Пока сидевший рядом человек в черных шароварах тянулся за кошкой, которая, вопреки ожиданиям, не испугалась и не сбежала, король опустился на четвереньки, – вот никогда в жизни он не делал это, не пристало такое королям! – посмотрел кошке прямо в глаза и зашипел. Пронзительный мяв огласил окрестность. Кошка прыгнула на голову тому, кто пытался взять ее в руки, и вцепилась ему в глаза, тот заорал, пытаясь отодрать ее от себя. «Что там за шум?!» – послышался окрик старшего. Но было уже поздно.

Стайка птичек вспорхнула из кустов. Вскинула голову светловолосая красавица у чесмы, вскочила на ноги, схватила свою саблю и с криком бросилась к сараю. Был ли у них шанс? Когда король Александр подбежал к сараю, там уже вовсю кипела схватка. Караджоржда, его дама и пара гайдуков из ближней охраны рубились с бандитами князя Вуицы. Но силы были неравны. Как бы отчаянно ни сражался Караджорджа, нападавших было много больше. Он разрядил в них уже все свои пистолеты, но всё новые и новые убийцы выбегали из леса. Люди его уже были порублены саблями. Вот и светловолосая красавица его упала на траву, белое полотно на ее груди заливало красной кровью. Сам Караджорджа, раненый тремя пулями, упал на одно колено, но продолжал при этом отчаянно размахивать своими большими саблями. Но один раненый, даже будь то сам вождь, не может одолеть целую толпу убийц. Получив удар в спину, он упал на траву ничком, но был еще жив. Один из убийц поднял его голову за волосы и нанес удар палашом по шее. Раздался ужасный хряск. Хлынула кровь, голова отделилась от тела.
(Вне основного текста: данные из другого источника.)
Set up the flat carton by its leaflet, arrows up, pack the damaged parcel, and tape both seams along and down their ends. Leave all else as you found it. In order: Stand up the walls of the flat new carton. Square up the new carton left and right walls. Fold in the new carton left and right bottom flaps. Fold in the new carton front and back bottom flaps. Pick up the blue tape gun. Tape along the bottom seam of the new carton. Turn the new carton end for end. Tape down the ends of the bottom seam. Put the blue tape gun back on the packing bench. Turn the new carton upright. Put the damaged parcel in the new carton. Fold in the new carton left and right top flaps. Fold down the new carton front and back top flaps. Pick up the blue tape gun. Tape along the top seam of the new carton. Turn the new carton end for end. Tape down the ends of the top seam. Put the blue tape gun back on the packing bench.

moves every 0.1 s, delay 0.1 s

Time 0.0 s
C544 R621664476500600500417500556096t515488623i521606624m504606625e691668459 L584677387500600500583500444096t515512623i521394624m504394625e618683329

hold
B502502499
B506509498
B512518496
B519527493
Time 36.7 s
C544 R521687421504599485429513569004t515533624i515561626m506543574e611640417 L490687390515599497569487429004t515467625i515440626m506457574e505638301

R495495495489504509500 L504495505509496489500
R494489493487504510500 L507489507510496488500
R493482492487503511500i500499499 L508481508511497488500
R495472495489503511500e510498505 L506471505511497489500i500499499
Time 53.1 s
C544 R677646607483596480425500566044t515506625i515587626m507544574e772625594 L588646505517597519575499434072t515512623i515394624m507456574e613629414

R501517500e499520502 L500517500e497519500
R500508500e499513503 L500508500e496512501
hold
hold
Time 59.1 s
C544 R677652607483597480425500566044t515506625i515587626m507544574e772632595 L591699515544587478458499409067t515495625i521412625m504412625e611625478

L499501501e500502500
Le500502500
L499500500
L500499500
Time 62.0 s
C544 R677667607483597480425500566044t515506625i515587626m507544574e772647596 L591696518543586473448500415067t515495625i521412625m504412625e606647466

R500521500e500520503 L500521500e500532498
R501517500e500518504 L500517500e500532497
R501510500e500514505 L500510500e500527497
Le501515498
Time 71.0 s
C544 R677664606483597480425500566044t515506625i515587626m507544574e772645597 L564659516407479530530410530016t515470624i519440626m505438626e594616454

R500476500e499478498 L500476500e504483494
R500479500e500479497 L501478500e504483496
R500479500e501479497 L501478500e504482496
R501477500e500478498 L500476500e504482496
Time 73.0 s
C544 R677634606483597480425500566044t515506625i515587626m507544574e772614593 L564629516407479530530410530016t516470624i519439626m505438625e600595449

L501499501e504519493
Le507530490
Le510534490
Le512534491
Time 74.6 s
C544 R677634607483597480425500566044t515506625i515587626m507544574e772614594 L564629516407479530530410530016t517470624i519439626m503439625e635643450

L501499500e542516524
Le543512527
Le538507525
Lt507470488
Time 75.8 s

Кровь заливала траву. Кровь заливала землю, эту землю, испокон веков. И кому было под силу изменить это? Кровь застила глаза королю Александру. Бежать, бежать из этой проклятой страны! Бежать от этих дикарей, из которых даже не разберешь, кто плох, а кто хорош. Бежать, срочно бежать! От этих бесконечных старцев с их пророчествами. От этих попов с крестами и мощами. От этих ужасных патриотов и рубак-военных. От этих примитивных и вороватых крестьян, которые только днем крестьяне, но лишь наступает ночь, становятся… нет, не вампирами, всего лишь бандитами, но те ведут себя вполне по-упыриному. Бежать во что бы то ни стало! Яркий солнечный свет померк перед глазами короля. Ничего, утром он велит собирать вещи, документы и драгоценности, и они с королевой отбудут в Биарриц, где не достанет их никакая Черная рука. Надо будет заложить все эти королевские дворцы жидам-банкирам и купить себе виллу на берегу, с большим парком, где можно будет наслаждаться жизнью, а не ожидать убийц с минуты на минуту. Уже почти сто лет прошло с тех пор, как первый Обренович приказал убить первого Караджорджевича, и даже время оказалось не в силах прервать цепь этих кровавых безумств.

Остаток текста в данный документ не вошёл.